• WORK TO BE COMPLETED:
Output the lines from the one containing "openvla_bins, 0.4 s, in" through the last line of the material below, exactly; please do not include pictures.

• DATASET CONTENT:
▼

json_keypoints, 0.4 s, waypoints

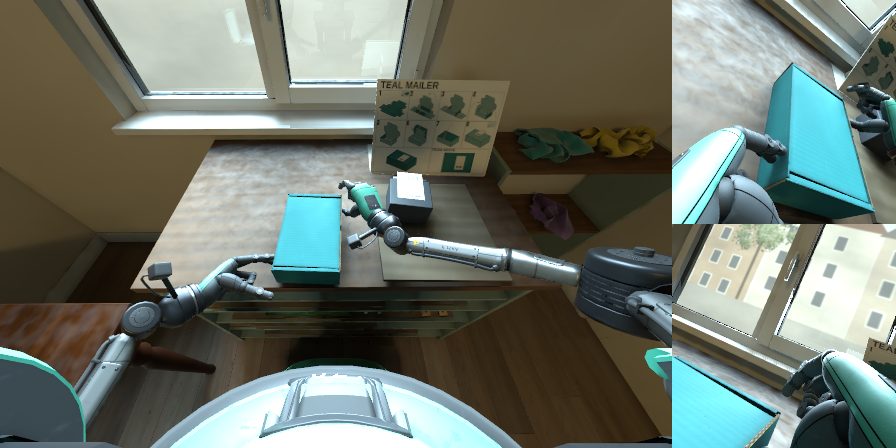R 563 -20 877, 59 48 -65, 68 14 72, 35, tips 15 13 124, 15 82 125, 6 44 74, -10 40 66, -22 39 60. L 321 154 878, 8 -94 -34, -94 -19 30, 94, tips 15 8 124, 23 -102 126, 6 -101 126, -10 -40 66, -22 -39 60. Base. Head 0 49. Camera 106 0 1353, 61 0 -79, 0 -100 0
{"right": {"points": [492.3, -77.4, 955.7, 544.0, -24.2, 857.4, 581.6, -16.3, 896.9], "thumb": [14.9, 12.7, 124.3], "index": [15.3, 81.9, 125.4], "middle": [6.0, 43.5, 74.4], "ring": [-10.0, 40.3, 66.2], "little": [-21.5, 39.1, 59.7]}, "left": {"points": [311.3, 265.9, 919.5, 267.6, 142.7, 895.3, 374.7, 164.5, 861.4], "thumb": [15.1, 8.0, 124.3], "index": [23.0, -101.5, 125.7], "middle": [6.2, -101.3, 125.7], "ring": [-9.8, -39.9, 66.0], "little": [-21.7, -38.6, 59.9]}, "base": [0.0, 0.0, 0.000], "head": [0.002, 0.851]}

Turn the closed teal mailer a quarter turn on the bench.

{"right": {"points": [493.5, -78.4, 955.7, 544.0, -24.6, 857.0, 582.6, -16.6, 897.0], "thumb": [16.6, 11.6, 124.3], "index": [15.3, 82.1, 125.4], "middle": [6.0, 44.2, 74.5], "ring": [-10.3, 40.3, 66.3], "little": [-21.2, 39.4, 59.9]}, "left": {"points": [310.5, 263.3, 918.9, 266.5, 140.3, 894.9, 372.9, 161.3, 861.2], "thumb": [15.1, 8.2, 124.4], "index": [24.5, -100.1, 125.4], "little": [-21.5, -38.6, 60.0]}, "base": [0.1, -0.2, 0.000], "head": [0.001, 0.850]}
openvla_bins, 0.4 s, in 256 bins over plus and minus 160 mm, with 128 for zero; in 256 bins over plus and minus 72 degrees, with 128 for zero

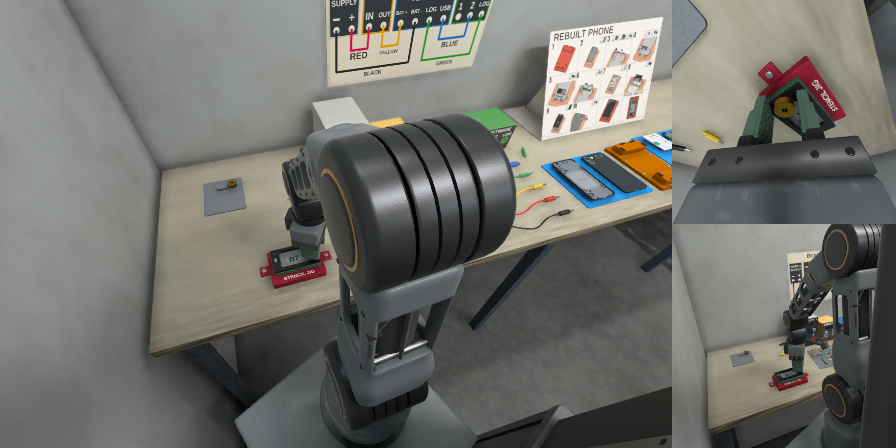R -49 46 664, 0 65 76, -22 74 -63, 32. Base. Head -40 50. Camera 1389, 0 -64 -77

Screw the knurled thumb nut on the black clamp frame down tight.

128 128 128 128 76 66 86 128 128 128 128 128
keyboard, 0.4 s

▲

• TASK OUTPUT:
openvla_bins, 0.4 s, in 256 bins over plus and minus 160 mm, with 128 for zero; in 256 bins over plus and minus 72 degrees, with 128 for zero

R -49 46 664, 0 65 76, -22 74 -63, 32. Base. Head -40 50. Camera 1389, 0 -64 -77

Screw the knurled thumb nut on the black clamp frame down tight.

128 128 128 128 76 66 86 128 128 128 128 128
keyboard, 0.4 s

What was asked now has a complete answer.